As is so often the case this whole thing has been banging around in my brain since that first phone call. Like Brownian Motion, fragments of ideas, tiny thoughtlets moved through random synapses like so many molecules in a vacuum. Some about us, Beth and our siblings and the whole “Sandwich Generation” thing. But just like the focusing of those randomly moving molecules in a laser tube, everything really coned down to “the last time”.

Would tonight be the last time that I saw my Mom? Worse, was she really as sick as the nurses were telling Beth, and had I already for all intents and purposes seen Mom for the last time when we sat and chatted last Sunday morning?

We’ve already had a few last times. Thinking back you can see them. A few months before she finally capitulated, accepting the fact that she could no longer live alone in my “ancestral home” was the last time I saw the woman who was the driving force at the center of our family. Some time after that, I don’t really recall exactly when, I saw Mom as mostly herself, aware (and concerned) about everybody and everything, fully engaged in every waking hour of her days and nights, for the last time. Sometimes you can’t escape knowing exactly when the last time was. Someone is gone suddenly and unexpectedly, and the memory of that last time is seared in your mind. You are branded by the memory whether it was a good one or not.

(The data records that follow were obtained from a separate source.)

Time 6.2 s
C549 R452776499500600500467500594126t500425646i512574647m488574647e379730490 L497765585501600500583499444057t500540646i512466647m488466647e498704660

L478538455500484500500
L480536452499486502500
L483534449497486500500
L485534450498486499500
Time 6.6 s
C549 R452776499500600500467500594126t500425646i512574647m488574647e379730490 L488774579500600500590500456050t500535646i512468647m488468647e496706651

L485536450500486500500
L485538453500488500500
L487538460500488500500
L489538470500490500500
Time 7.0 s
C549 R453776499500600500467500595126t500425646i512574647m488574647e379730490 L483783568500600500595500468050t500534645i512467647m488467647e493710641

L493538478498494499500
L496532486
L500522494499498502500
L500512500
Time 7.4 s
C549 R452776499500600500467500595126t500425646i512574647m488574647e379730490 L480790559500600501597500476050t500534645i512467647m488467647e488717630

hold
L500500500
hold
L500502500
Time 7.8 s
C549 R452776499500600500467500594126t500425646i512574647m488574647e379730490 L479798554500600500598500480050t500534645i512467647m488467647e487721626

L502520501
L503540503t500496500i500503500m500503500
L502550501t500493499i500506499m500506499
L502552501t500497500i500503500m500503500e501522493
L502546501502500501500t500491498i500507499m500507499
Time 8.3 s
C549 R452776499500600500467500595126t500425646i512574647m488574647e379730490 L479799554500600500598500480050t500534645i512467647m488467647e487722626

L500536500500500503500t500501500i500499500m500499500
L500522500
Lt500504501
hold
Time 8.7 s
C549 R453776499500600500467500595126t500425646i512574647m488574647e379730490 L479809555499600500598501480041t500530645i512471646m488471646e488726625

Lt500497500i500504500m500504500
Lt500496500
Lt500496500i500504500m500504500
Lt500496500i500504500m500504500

This is not a story about regret, or regret avoided. Nor is it a case of the supernatural “things happen for a reason”, thing. Not at all. If we’d been in Bluffton it would have been a version of our Alaskan trip when Mom did, indeed, end up in the hospital while we were, all of us, incommunicado 4,000 miles away. This time, for whatever reason, I was here. I am fortunate to be the sibling who gets to be the one who will be “there” when Mom finally lands after this long, long glide path to the end of her journey finally arrives. Blessed to have such a loving and caring partner in Beth, who as always is carrying the bulk of the load.

And regret? No, I have followed the advice of my close friend Bill, the surgeon, who has counseled for so long that the time to say and do all of the important things is long before the last time, no matter how suddenly a “landing” comes after that last “last time” happened. If I am not there at the beside when her earthly plane lands and her soul

departs I won’t feel as if I’ve left anything unsaid. I have long ago begun saying those four special things I learned to say when the thought of a “last time” is but a notion. I love you. Thank you. Please forgive me. I forgive you. I have long ago begun saying versions of the same to the rest of my family and my friends. I hope, because I love them dearly, that my siblings will feel the same, at least when it comes to our Mom.

There have been many “last times”, and as a son there will be yet one more. I just may not know it at the time. You never really know then it’s the last time until it’s over.